AFPC CONFERENCE: AFPC Conference in Prague - The Peaceful Road to Democracy

Related Categories: Democracy and Governance; Europe; Russia
Related Expert: Herman Pirchner, Jr.

The American Foreign Policy Council traveled to Prague, Czechoslovakia this past July to co-sponsor the “Peaceful Road to Democracy” conference.  The three day event was initiated at the request of President Vaclav Havel, in coordination with his group, Charter 77, and was directed by the American Foundation for Resistance International.

Jointly co-sponsored by the American Foreign Policy Council and the National Council to Support the Democracy Movements, the Prague conference was instrumental in bringing together representatives of the pro-democracy movements, al recently exiled leaders, who now make their home in the West.  Their activity stems from a conference held in Paris in May 1989, where the delegates signed a charter containing the principles of self-determination, a free market economy, and non-violent methods.

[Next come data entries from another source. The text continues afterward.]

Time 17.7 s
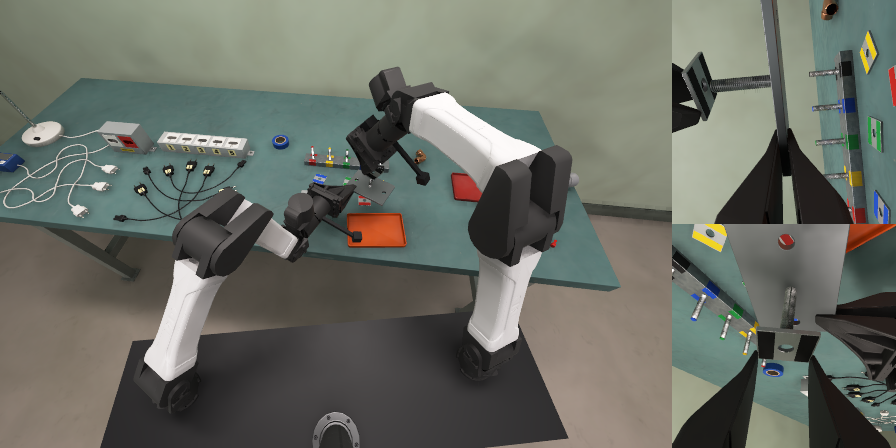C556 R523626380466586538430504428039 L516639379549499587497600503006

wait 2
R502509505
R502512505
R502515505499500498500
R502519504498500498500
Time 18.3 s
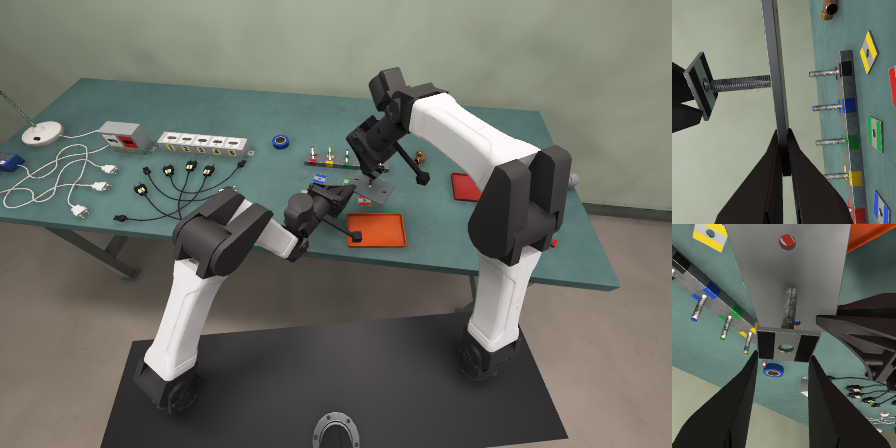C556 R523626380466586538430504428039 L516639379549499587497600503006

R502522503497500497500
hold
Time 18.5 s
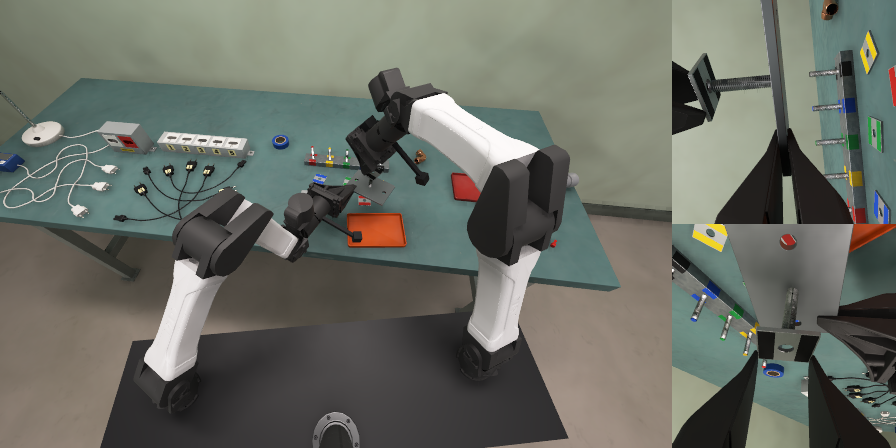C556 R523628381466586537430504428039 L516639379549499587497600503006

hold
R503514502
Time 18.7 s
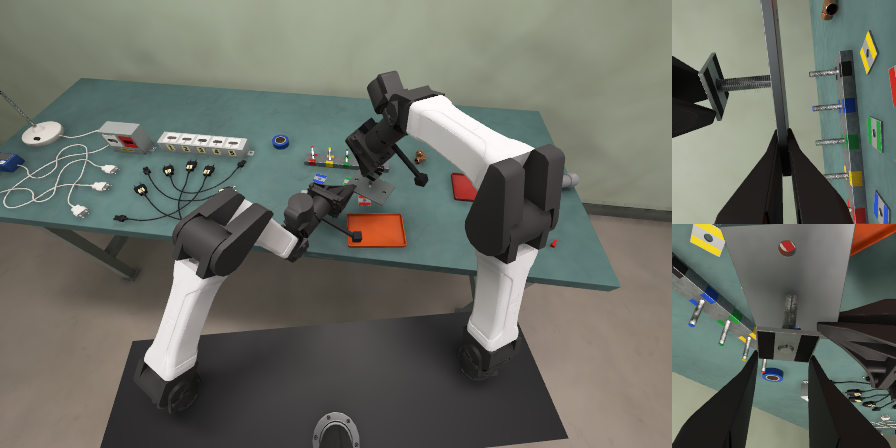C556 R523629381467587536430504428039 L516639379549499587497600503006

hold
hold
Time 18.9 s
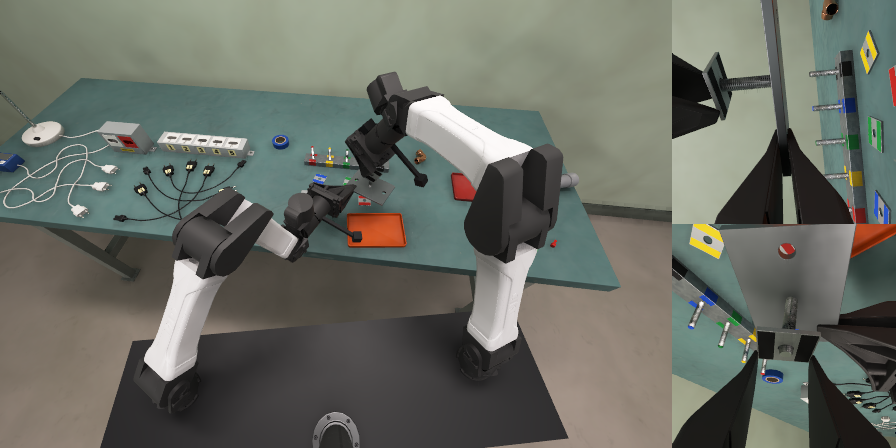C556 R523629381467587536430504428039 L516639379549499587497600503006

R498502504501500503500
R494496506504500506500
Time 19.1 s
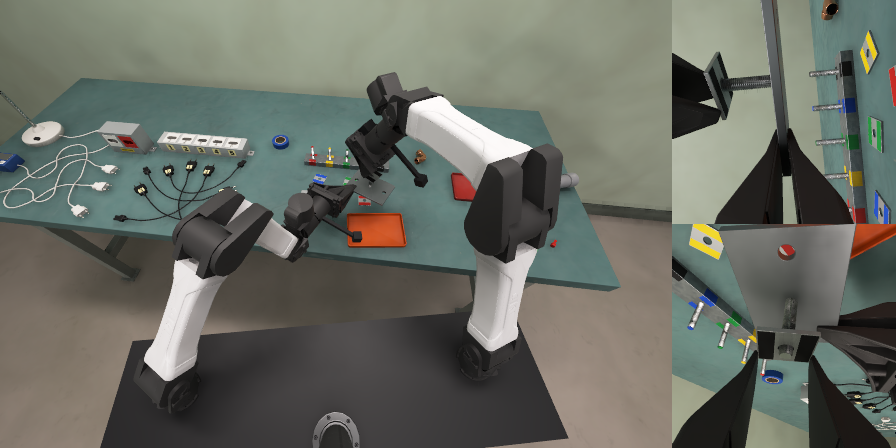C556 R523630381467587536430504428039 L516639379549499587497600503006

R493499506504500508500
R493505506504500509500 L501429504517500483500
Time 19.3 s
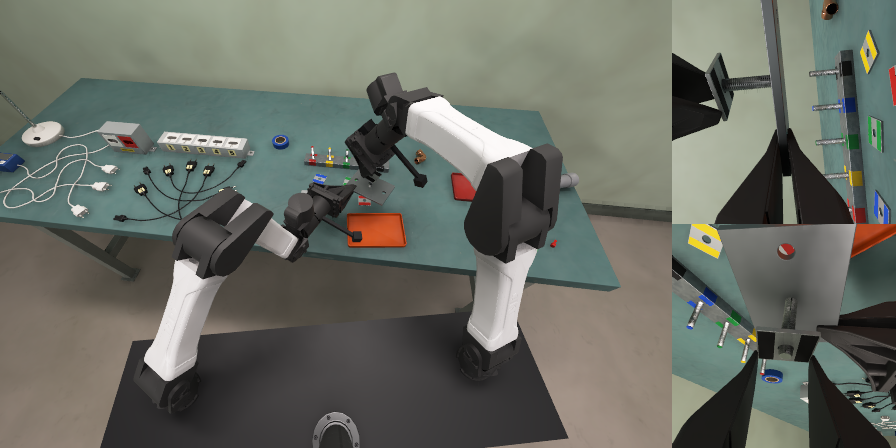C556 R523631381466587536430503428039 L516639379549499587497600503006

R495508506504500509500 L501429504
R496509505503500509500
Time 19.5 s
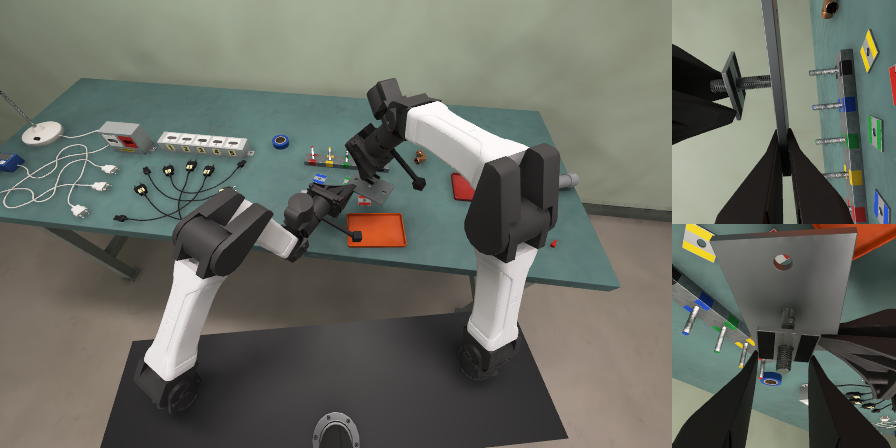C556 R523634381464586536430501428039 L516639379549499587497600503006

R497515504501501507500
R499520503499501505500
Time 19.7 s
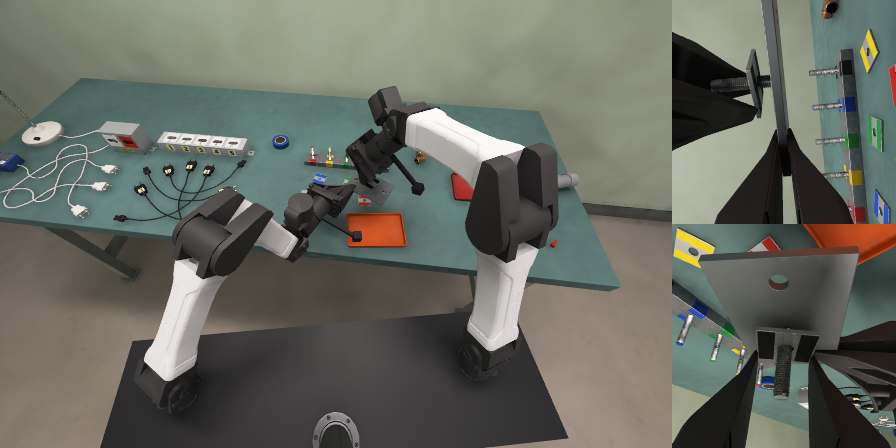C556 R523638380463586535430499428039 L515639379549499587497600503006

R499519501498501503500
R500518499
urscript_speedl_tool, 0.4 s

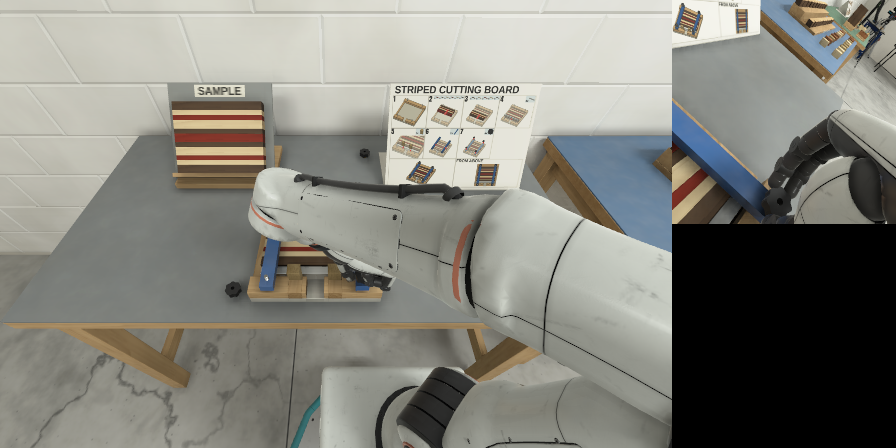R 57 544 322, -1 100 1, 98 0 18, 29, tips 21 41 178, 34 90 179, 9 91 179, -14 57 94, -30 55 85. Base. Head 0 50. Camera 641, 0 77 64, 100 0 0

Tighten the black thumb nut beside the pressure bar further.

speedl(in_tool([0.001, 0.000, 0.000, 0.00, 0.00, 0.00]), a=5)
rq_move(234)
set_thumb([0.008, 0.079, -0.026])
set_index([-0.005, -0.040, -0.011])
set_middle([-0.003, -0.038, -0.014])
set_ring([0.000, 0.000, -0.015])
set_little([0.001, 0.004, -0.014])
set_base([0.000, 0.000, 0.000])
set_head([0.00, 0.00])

The formal conference began with the gathering of the delegates in Wenceslaus Square to honor Jan Palach, the young man who set himself on fire at that spot in 1968, martyring himself as the Soviet tanks rolled in to put down the growing rebellion against Soviet authority.  It was a conference upon which the significance of Palach’s actions would not be wasted.  From the beginning to the last speech, the voices of those who had suffered under a totalitarian regime were heard.  Over and over they thundered, socialism cannot be reformed or restructured, it can only be eliminated.

Held in the Culture Palace in Prague, the issues for the conference began as broad assessments of totalitarian regimes everywhere, and culminated in a detailed statement of purpose, known as The Prague Appeal.  The statement outlines their concerted appeal to the “public and the governments of the West not to support Gorbachev and his perestroika, which is pushing the country to the brink of destruction”.  President Havel said, “When human rights are threatened anywhere, human rights are threatened everywhere”.  These words are not likely to be forgotten by the delegates assembled. 

 Through this valuable interface with Western opinion makers and with each other, the delegates from the Soviet republics received an exposure to the ideas of democracy and religious freedom they previously had only dreamed about.